オレは、「婚約時代」に蘭に手を出す気は毛頭なかったのだが……。
「婚約したからと散々蘭の体を弄んだ挙句、いざ、蘭が二十歳になった時に、婚約解消でもされたら、たまらん」
という小五郎さんの言葉で、蘭がまだ高校2年生・17歳の夏に、結婚することが決まった。
「君は、それでいいの?」
オレが問うと、蘭は頬を染めて頷いた。
「いずれ、どなたかと結婚するとしたら、それが少し早まっただけですから」
蘭は多分、恋をしたことがなく、婚約者として紹介された本堂瑛佑とオレとは、蘭の中で同等の存在なのだろうと、オレは思った。
親の認めた婚約者と、結婚後、「夫婦生活」を送ることは、蘭にとって受け入れられる話のようだ。
当初は、「蘭を守りたい」という純粋な気持ちだった筈だったのに、結婚が具体的になったことで、オレの欲望が少しずつ頭をもたげ始めた。

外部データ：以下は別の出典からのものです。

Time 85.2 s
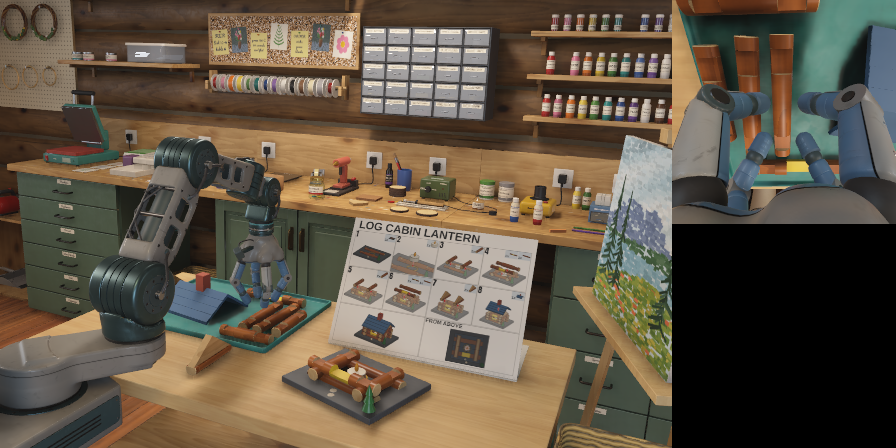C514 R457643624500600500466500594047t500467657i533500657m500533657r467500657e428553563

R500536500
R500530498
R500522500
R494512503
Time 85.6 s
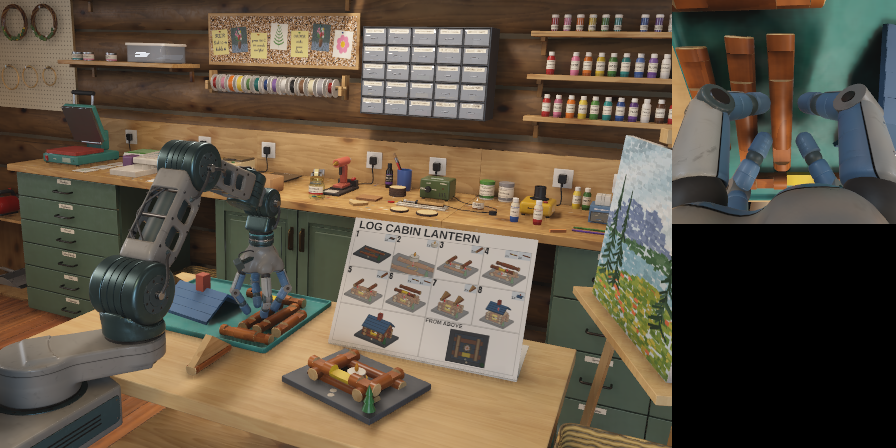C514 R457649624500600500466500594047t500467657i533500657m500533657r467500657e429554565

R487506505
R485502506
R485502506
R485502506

蘭の全てを、身も心も、自分のモノにしたいと、思い始めた。
蘭は、愛情深い娘だ。
おそらく、結婚生活の中で、夫婦としての情愛を育んでいくことはできるだろう。
子どもが出来たら、人一倍愛情を注ぐだろう。
ただ問題は、恋を知らなかった蘭が、結婚後、他の男に恋をしてしまった場合だ。
夫婦としての情愛より、他の男への恋情の方が勝った時、蘭はどうするだろう?
借金の件にケリがついていたら、蘭を縛るものは無くなる。
その時、オレは耐えられるだろうか。
まったく自信がなかった。
☆☆☆
男を知らない蘭は、初夜が苦痛なのではないかと危惧したが、案に相違して、蘭は触れられるのが嫌ではないようだった。

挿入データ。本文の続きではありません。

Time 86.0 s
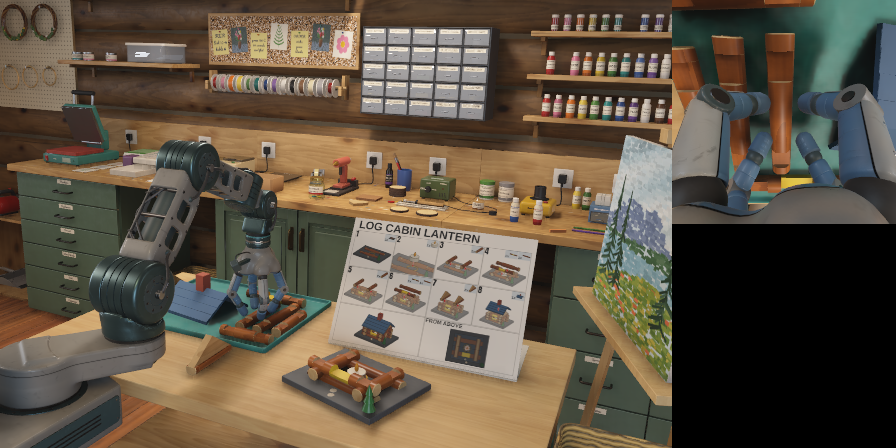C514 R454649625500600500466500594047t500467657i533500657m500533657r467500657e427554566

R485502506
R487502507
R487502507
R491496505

それどころか、馴染むのが早く、とても良い反応を返してくる。
女を知らないオレと男を知らない蘭とで、上手く行くのか、いささか心配だったが、何とかなった。
さすがに最初は痛がっていたが、次の朝二度目に抱いた時にはもう、絶頂に達した。
オレの腕の中で蘭は、天使のあどけなさから、妖艶な女の顔に変わる。
この蘭の顔を知っているのは、オレだけ。
蘭を金で買ったことも忘れ、オレは有頂天になっていた。
蘭の体はどこに触れても気持ち良く、蘭の中の締め付けは最高で、オレにだけ見せてくれる媚態を見たくて、オレは飽かず蘭を求めた。
惚れた女を抱くのがこんなに気持ちのイイことだとは。
蘭が早くに抱かれる歓びを知ったことは、嬉しかったと同時に、不安の種にもなった。
蘭は特に嫌いな相手でなければ、オレの腕の中と同じく花開いてしまうのではないか、そんな危惧が生まれていた。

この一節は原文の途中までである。